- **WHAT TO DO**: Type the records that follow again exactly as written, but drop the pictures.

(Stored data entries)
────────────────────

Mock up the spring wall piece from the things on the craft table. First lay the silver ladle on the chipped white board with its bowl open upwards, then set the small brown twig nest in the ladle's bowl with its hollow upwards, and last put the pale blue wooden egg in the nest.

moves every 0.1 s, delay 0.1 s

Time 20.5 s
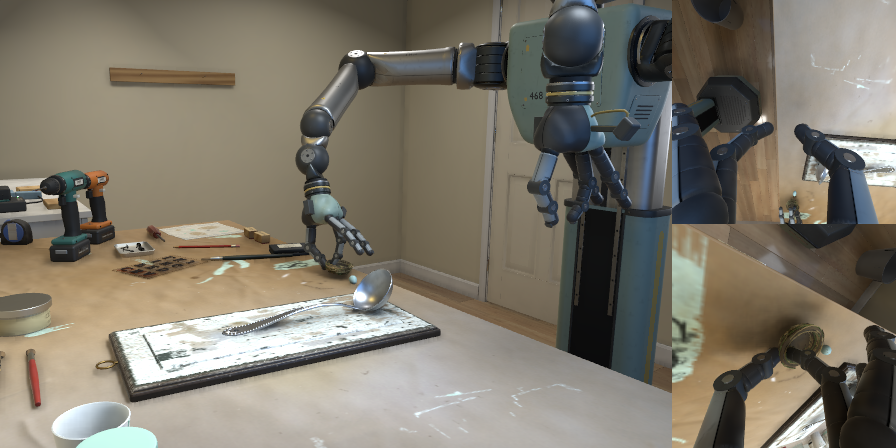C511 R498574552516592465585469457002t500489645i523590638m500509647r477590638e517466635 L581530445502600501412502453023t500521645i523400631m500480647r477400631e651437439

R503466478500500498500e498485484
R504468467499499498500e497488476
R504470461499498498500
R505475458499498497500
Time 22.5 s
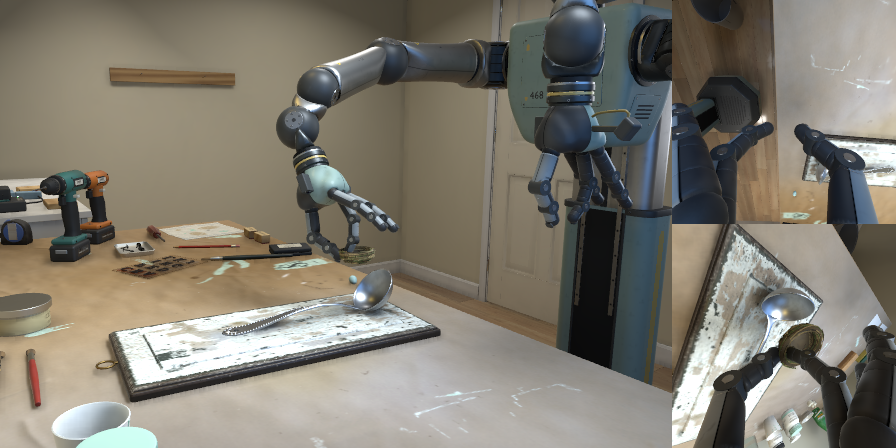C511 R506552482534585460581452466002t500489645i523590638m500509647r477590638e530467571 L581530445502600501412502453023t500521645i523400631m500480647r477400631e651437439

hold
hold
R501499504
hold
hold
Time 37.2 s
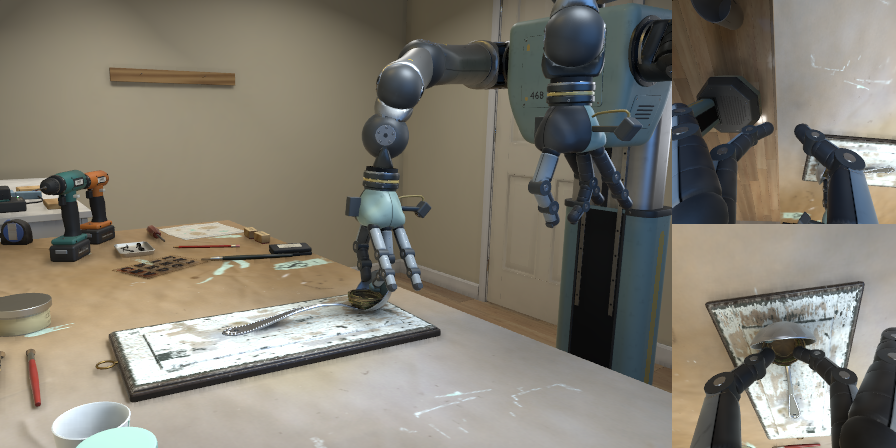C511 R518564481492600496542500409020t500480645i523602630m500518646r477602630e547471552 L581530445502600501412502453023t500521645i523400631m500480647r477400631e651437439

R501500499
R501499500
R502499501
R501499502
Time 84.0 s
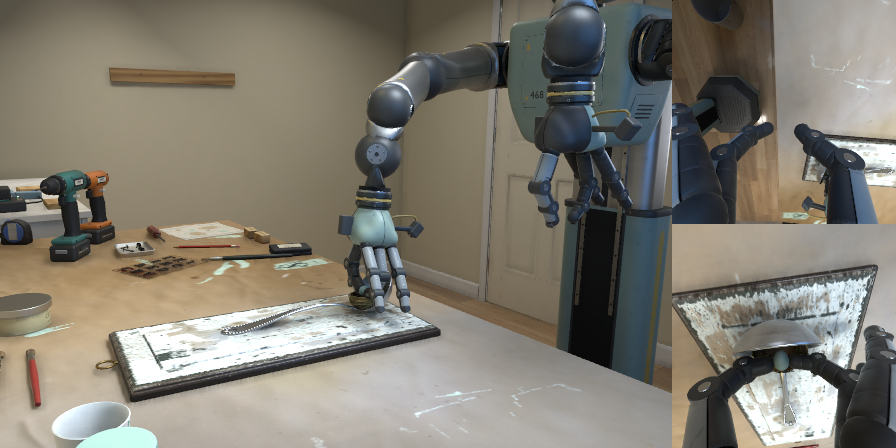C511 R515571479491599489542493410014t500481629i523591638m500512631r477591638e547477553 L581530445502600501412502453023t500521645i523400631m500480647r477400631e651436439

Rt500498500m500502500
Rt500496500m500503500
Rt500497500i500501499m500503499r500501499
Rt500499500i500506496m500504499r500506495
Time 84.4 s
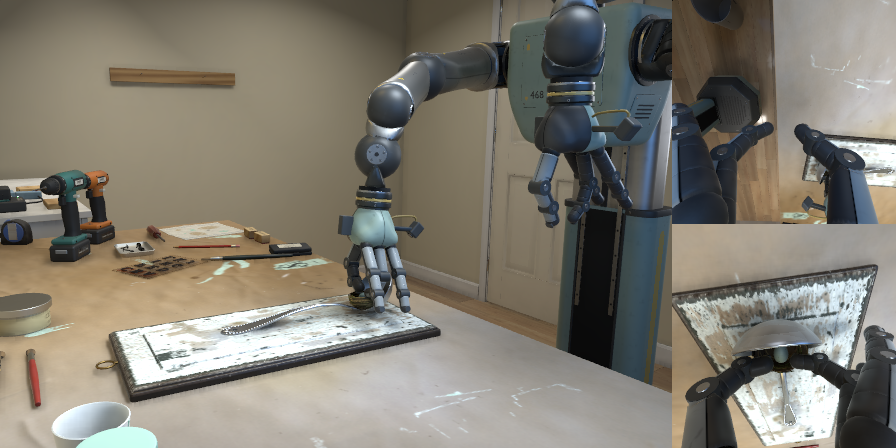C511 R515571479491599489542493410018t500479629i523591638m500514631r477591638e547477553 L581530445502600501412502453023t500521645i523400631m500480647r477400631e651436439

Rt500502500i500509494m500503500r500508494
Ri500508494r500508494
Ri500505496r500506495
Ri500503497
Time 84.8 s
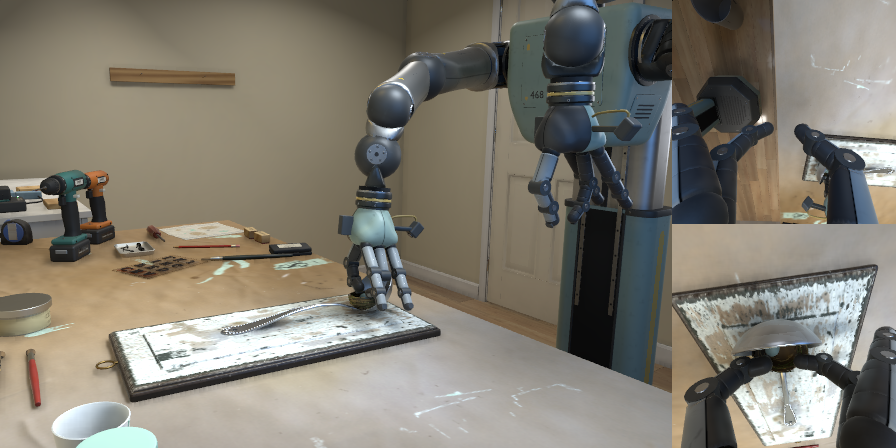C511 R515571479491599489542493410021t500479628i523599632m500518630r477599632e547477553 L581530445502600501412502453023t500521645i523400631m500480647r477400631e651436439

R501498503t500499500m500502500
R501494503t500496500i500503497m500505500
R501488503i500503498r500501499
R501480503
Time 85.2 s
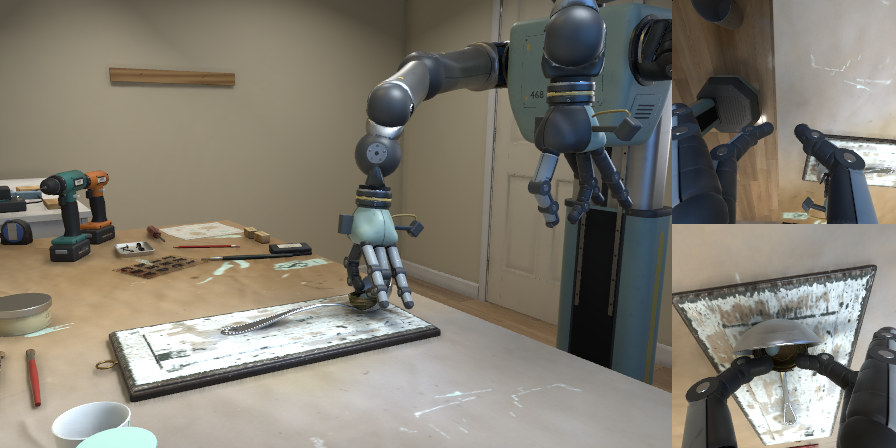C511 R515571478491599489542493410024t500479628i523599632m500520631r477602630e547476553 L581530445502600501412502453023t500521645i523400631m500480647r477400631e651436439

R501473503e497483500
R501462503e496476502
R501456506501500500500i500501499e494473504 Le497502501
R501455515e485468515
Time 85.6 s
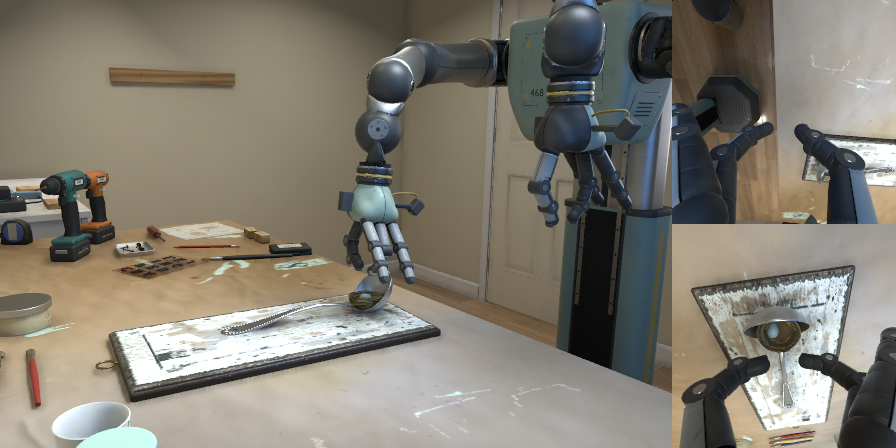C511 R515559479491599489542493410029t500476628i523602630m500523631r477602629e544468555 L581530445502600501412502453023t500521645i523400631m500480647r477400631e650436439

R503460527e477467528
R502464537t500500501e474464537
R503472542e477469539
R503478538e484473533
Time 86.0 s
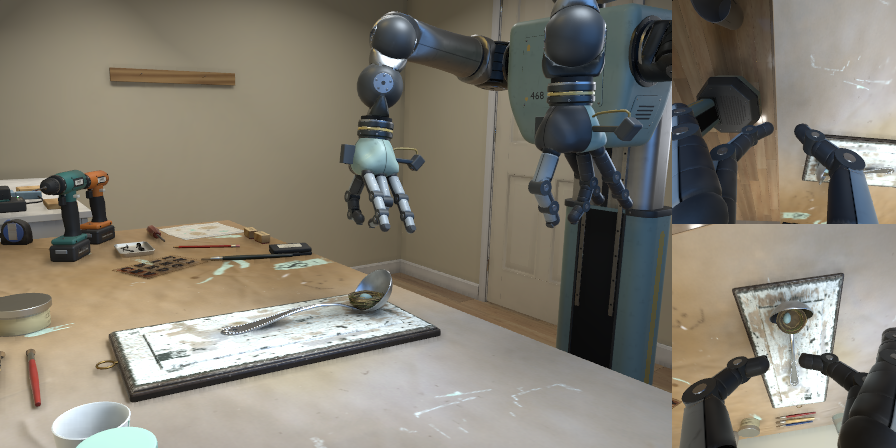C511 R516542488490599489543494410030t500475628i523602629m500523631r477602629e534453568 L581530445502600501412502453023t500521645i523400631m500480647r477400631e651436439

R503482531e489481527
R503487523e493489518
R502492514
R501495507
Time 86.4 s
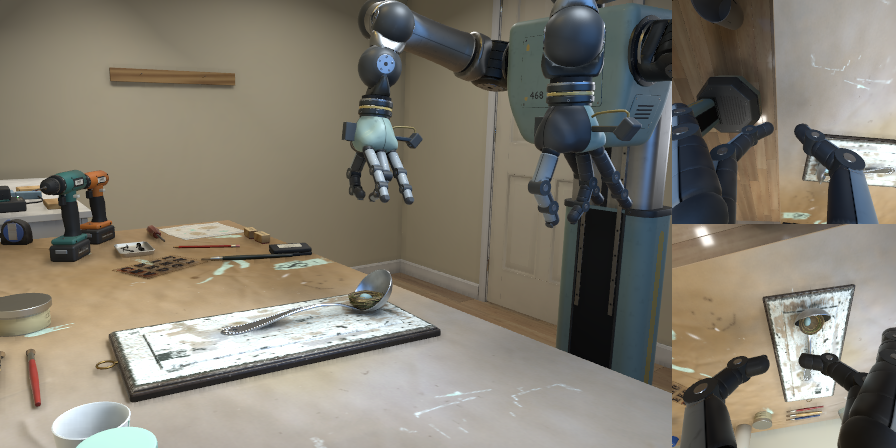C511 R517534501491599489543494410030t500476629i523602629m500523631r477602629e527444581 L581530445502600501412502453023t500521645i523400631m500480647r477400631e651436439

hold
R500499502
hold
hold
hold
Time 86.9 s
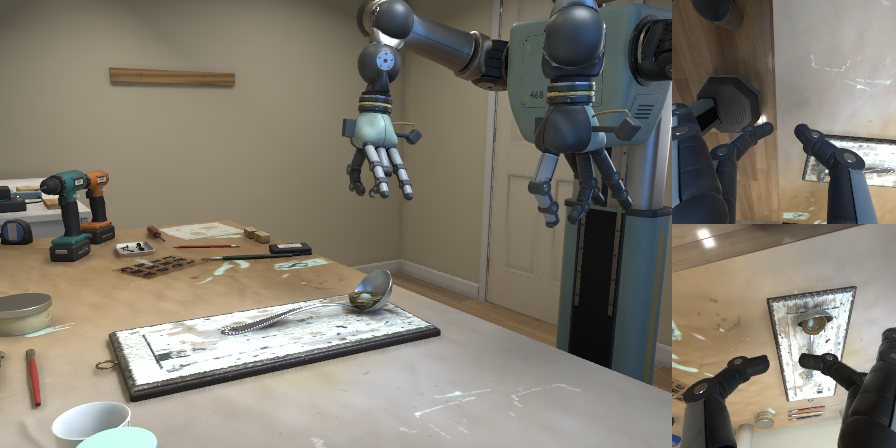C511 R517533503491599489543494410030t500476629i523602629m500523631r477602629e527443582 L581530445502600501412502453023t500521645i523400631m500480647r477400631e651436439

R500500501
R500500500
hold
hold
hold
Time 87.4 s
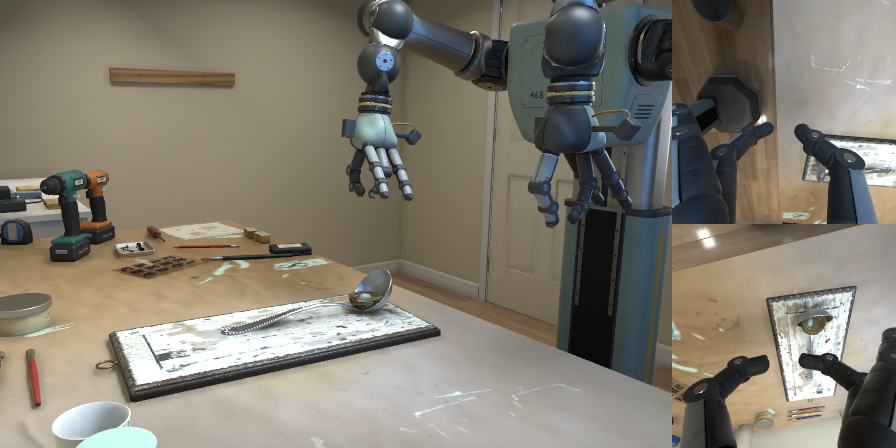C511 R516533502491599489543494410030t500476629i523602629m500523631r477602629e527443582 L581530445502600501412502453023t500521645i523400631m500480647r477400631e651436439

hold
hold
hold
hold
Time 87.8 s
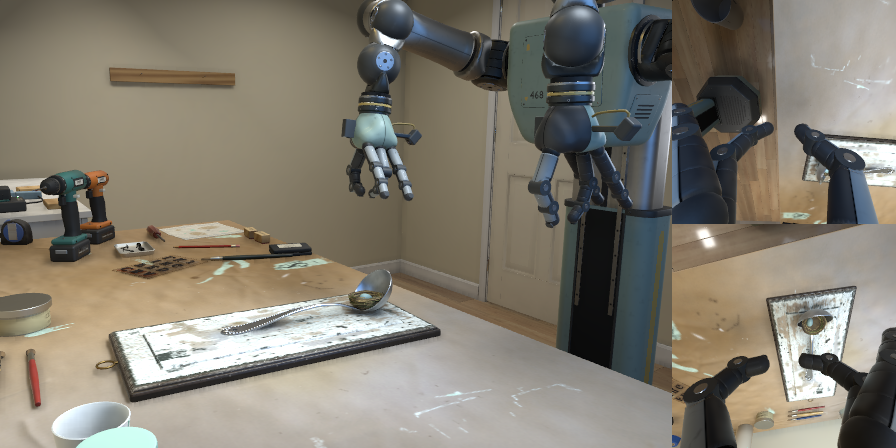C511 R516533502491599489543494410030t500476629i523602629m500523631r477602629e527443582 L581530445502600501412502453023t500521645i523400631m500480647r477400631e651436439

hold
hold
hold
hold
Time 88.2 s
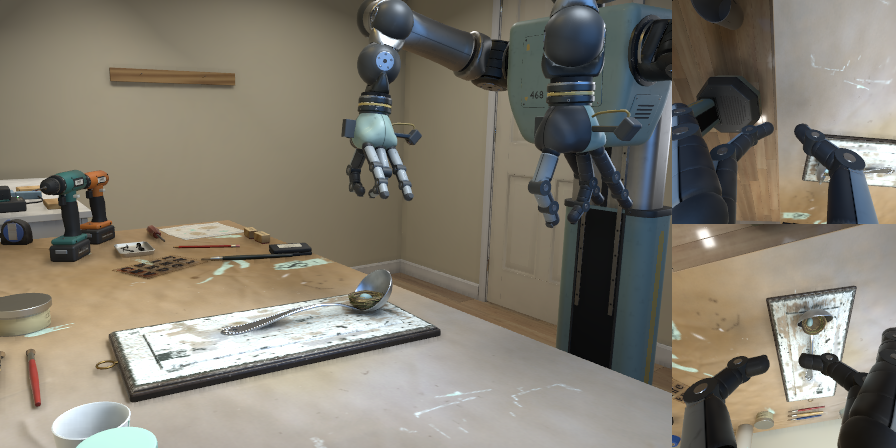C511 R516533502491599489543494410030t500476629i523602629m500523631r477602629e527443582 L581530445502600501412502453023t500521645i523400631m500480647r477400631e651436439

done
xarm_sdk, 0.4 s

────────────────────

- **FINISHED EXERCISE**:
Mock up the spring wall piece from the things on the craft table. First lay the silver ladle on the chipped white board with its bowl open upwards, then set the small brown twig nest in the ladle's bowl with its hollow upwards, and last put the pale blue wooden egg in the nest.

moves every 0.1 s, delay 0.1 s

Time 20.5 s
C511 R498574552516592465585469457002t500489645i523590638m500509647r477590638e517466635 L581530445502600501412502453023t500521645i523400631m500480647r477400631e651437439

R503466478500500498500e498485484
R504468467499499498500e497488476
R504470461499498498500
R505475458499498497500
Time 22.5 s
C511 R506552482534585460581452466002t500489645i523590638m500509647r477590638e530467571 L581530445502600501412502453023t500521645i523400631m500480647r477400631e651437439

hold
hold
R501499504
hold
hold
Time 37.2 s
C511 R518564481492600496542500409020t500480645i523602630m500518646r477602630e547471552 L581530445502600501412502453023t500521645i523400631m500480647r477400631e651437439

R501500499
R501499500
R502499501
R501499502
Time 84.0 s
C511 R515571479491599489542493410014t500481629i523591638m500512631r477591638e547477553 L581530445502600501412502453023t500521645i523400631m500480647r477400631e651436439

Rt500498500m500502500
Rt500496500m500503500
Rt500497500i500501499m500503499r500501499
Rt500499500i500506496m500504499r500506495
Time 84.4 s
C511 R515571479491599489542493410018t500479629i523591638m500514631r477591638e547477553 L581530445502600501412502453023t500521645i523400631m500480647r477400631e651436439

Rt500502500i500509494m500503500r500508494
Ri500508494r500508494
Ri500505496r500506495
Ri500503497
Time 84.8 s
C511 R515571479491599489542493410021t500479628i523599632m500518630r477599632e547477553 L581530445502600501412502453023t500521645i523400631m500480647r477400631e651436439

R501498503t500499500m500502500
R501494503t500496500i500503497m500505500
R501488503i500503498r500501499
R501480503
Time 85.2 s
C511 R515571478491599489542493410024t500479628i523599632m500520631r477602630e547476553 L581530445502600501412502453023t500521645i523400631m500480647r477400631e651436439

R501473503e497483500
R501462503e496476502
R501456506501500500500i500501499e494473504 Le497502501
R501455515e485468515
Time 85.6 s
C511 R515559479491599489542493410029t500476628i523602630m500523631r477602629e544468555 L581530445502600501412502453023t500521645i523400631m500480647r477400631e650436439

R503460527e477467528
R502464537t500500501e474464537
R503472542e477469539
R503478538e484473533
Time 86.0 s
C511 R516542488490599489543494410030t500475628i523602629m500523631r477602629e534453568 L581530445502600501412502453023t500521645i523400631m500480647r477400631e651436439

R503482531e489481527
R503487523e493489518
R502492514
R501495507
Time 86.4 s
C511 R517534501491599489543494410030t500476629i523602629m500523631r477602629e527444581 L581530445502600501412502453023t500521645i523400631m500480647r477400631e651436439

hold
R500499502
hold
hold
hold
Time 86.9 s
C511 R517533503491599489543494410030t500476629i523602629m500523631r477602629e527443582 L581530445502600501412502453023t500521645i523400631m500480647r477400631e651436439

R500500501
R500500500
hold
hold
hold
Time 87.4 s
C511 R516533502491599489543494410030t500476629i523602629m500523631r477602629e527443582 L581530445502600501412502453023t500521645i523400631m500480647r477400631e651436439

hold
hold
hold
hold
Time 87.8 s
C511 R516533502491599489543494410030t500476629i523602629m500523631r477602629e527443582 L581530445502600501412502453023t500521645i523400631m500480647r477400631e651436439

hold
hold
hold
hold
Time 88.2 s
C511 R516533502491599489543494410030t500476629i523602629m500523631r477602629e527443582 L581530445502600501412502453023t500521645i523400631m500480647r477400631e651436439

done
xarm_sdk, 0.4 s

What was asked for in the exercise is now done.